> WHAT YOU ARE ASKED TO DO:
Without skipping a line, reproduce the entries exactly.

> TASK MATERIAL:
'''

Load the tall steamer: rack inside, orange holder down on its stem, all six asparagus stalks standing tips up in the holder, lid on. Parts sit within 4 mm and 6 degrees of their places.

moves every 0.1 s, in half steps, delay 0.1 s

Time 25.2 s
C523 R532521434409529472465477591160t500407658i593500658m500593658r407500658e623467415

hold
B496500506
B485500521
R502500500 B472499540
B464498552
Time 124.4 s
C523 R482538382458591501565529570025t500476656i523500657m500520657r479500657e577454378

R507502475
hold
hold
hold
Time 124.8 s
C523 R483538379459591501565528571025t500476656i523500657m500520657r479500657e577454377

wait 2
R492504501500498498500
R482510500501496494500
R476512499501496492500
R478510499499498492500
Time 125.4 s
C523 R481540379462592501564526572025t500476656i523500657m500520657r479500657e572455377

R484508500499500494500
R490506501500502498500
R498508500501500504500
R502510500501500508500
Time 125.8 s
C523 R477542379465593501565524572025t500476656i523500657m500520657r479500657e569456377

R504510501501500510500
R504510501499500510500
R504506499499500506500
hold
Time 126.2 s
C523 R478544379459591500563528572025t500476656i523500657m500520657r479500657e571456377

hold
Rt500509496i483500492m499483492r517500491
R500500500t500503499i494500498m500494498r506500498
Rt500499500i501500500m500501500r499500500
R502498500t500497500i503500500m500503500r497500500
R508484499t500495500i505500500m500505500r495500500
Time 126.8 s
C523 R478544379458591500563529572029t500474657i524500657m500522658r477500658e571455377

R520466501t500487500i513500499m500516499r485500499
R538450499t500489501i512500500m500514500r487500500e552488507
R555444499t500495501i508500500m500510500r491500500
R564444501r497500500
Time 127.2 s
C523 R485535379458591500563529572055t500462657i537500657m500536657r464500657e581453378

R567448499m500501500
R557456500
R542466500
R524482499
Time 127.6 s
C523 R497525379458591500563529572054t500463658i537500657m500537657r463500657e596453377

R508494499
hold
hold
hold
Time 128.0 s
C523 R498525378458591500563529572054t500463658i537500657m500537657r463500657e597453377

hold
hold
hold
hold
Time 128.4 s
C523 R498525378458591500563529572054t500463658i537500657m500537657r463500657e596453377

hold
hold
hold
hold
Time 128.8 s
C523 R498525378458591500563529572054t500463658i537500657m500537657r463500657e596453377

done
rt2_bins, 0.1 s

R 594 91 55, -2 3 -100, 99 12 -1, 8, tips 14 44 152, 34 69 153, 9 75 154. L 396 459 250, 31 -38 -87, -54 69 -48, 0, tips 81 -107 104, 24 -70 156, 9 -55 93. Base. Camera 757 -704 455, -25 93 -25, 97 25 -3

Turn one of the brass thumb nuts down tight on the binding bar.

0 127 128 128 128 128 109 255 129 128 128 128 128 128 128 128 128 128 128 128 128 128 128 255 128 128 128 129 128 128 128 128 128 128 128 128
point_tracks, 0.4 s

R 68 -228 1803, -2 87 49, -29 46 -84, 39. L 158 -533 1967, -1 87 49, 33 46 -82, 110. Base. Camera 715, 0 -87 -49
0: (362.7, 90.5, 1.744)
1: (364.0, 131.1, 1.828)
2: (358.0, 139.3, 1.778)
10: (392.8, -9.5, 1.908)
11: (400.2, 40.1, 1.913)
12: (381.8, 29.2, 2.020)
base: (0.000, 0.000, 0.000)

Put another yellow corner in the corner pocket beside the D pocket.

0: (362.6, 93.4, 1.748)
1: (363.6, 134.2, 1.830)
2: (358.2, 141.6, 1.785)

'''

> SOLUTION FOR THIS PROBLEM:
Load the tall steamer: rack inside, orange holder down on its stem, all six asparagus stalks standing tips up in the holder, lid on. Parts sit within 4 mm and 6 degrees of their places.

moves every 0.1 s, in half steps, delay 0.1 s

Time 25.2 s
C523 R532521434409529472465477591160t500407658i593500658m500593658r407500658e623467415

hold
B496500506
B485500521
R502500500 B472499540
B464498552
Time 124.4 s
C523 R482538382458591501565529570025t500476656i523500657m500520657r479500657e577454378

R507502475
hold
hold
hold
Time 124.8 s
C523 R483538379459591501565528571025t500476656i523500657m500520657r479500657e577454377

wait 2
R492504501500498498500
R482510500501496494500
R476512499501496492500
R478510499499498492500
Time 125.4 s
C523 R481540379462592501564526572025t500476656i523500657m500520657r479500657e572455377

R484508500499500494500
R490506501500502498500
R498508500501500504500
R502510500501500508500
Time 125.8 s
C523 R477542379465593501565524572025t500476656i523500657m500520657r479500657e569456377

R504510501501500510500
R504510501499500510500
R504506499499500506500
hold
Time 126.2 s
C523 R478544379459591500563528572025t500476656i523500657m500520657r479500657e571456377

hold
Rt500509496i483500492m499483492r517500491
R500500500t500503499i494500498m500494498r506500498
Rt500499500i501500500m500501500r499500500
R502498500t500497500i503500500m500503500r497500500
R508484499t500495500i505500500m500505500r495500500
Time 126.8 s
C523 R478544379458591500563529572029t500474657i524500657m500522658r477500658e571455377

R520466501t500487500i513500499m500516499r485500499
R538450499t500489501i512500500m500514500r487500500e552488507
R555444499t500495501i508500500m500510500r491500500
R564444501r497500500
Time 127.2 s
C523 R485535379458591500563529572055t500462657i537500657m500536657r464500657e581453378

R567448499m500501500
R557456500
R542466500
R524482499
Time 127.6 s
C523 R497525379458591500563529572054t500463658i537500657m500537657r463500657e596453377

R508494499
hold
hold
hold
Time 128.0 s
C523 R498525378458591500563529572054t500463658i537500657m500537657r463500657e597453377

hold
hold
hold
hold
Time 128.4 s
C523 R498525378458591500563529572054t500463658i537500657m500537657r463500657e596453377

hold
hold
hold
hold
Time 128.8 s
C523 R498525378458591500563529572054t500463658i537500657m500537657r463500657e596453377

done
rt2_bins, 0.1 s

R 594 91 55, -2 3 -100, 99 12 -1, 8, tips 14 44 152, 34 69 153, 9 75 154. L 396 459 250, 31 -38 -87, -54 69 -48, 0, tips 81 -107 104, 24 -70 156, 9 -55 93. Base. Camera 757 -704 455, -25 93 -25, 97 25 -3

Turn one of the brass thumb nuts down tight on the binding bar.

0 127 128 128 128 128 109 255 129 128 128 128 128 128 128 128 128 128 128 128 128 128 128 255 128 128 128 129 128 128 128 128 128 128 128 128
point_tracks, 0.4 s

R 68 -228 1803, -2 87 49, -29 46 -84, 39. L 158 -533 1967, -1 87 49, 33 46 -82, 110. Base. Camera 715, 0 -87 -49
0: (362.7, 90.5, 1.744)
1: (364.0, 131.1, 1.828)
2: (358.0, 139.3, 1.778)
10: (392.8, -9.5, 1.908)
11: (400.2, 40.1, 1.913)
12: (381.8, 29.2, 2.020)
base: (0.000, 0.000, 0.000)

Put another yellow corner in the corner pocket beside the D pocket.

0: (362.6, 93.4, 1.748)
1: (363.6, 134.2, 1.830)
2: (358.2, 141.6, 1.785)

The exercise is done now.